Sorting by Multi-cut Rearrangements

Let S be a string built on some alphabet \(\varSigma \). A multi-cut rearrangement of S is a string \(S'\) obtained from S by an operation called k-cut rearrangement, that consists in (1) cutting S at a given number k of places in S, making S the concatenated string \(X_1\cdot X_2\cdot X_3\ldots X_k\cdot X_{k+1}\), where \(X_1\) and \(X_{k+1}\) are possibly empty, and (2) rearranging the \(X_i\)s so as to obtain \(S'=X_{\pi (1)}\cdot X_{\pi (2)}\cdot X_{\pi (3)}\ldots X_{\pi (k+1)}\), \(\pi \) being a permutation on \(1,2\ldots k+1\) satisfying \(\pi (1)=1\) and \(\pi (k+1)=k+1\). Given two strings S and T built on the same multiset of characters from \(\varSigma \), the Sorting by Multi-cut Rearrangements (SMCR) problem asks whether a given number \(\ell \) of \(k\)-cut rearrangements suffices to transform S into T. The SMCR problem generalizes and thus encompasses several classical genomic rearrangements problems, such as Sorting by Transpositions and Sorting by Block Interchanges.
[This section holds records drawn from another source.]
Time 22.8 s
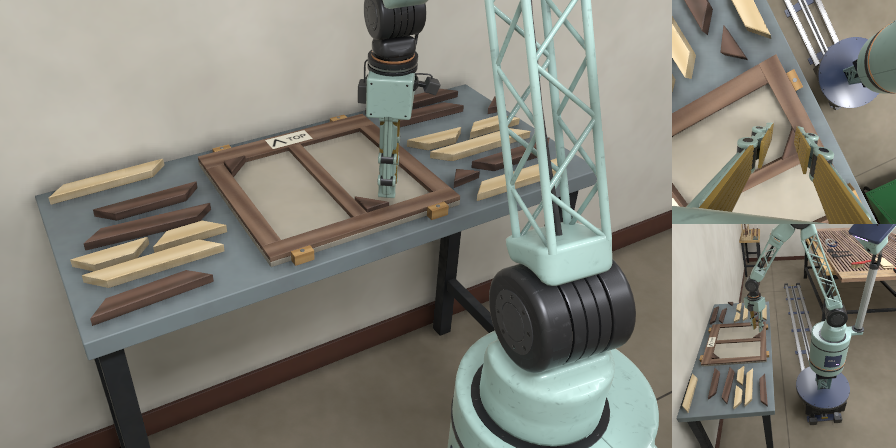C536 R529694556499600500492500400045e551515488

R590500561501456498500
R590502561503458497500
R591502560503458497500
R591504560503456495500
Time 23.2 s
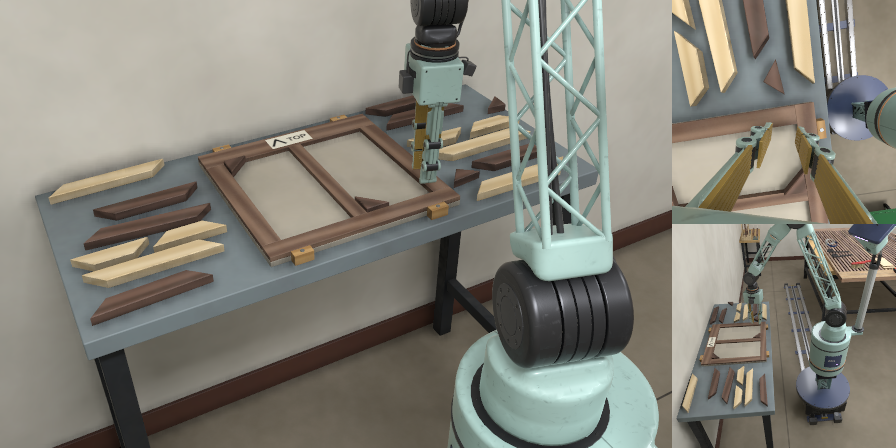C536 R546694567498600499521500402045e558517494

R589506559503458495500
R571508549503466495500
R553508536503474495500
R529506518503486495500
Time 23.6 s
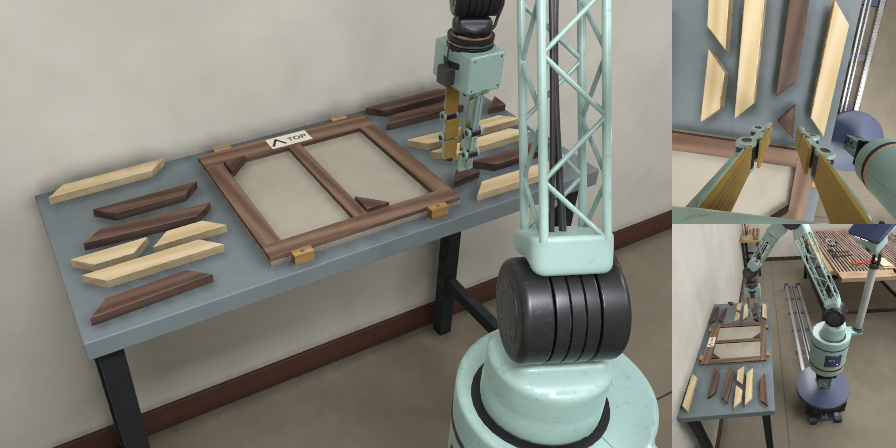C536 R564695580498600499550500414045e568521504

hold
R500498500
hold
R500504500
It may also model chromoanagenesis, a recently discovered phenomenon consisting in massive simultaneous rearrangements. In this paper, we study the SMCR problem from an algorithmic complexity viewpoint, and provide, depending on the respective values of k and \(\ell \), polynomial-time algorithms as well as NP-hardness, FPT-algorithms, W[1]-hardness and approximation results, either in the general case or when S and T are permutations.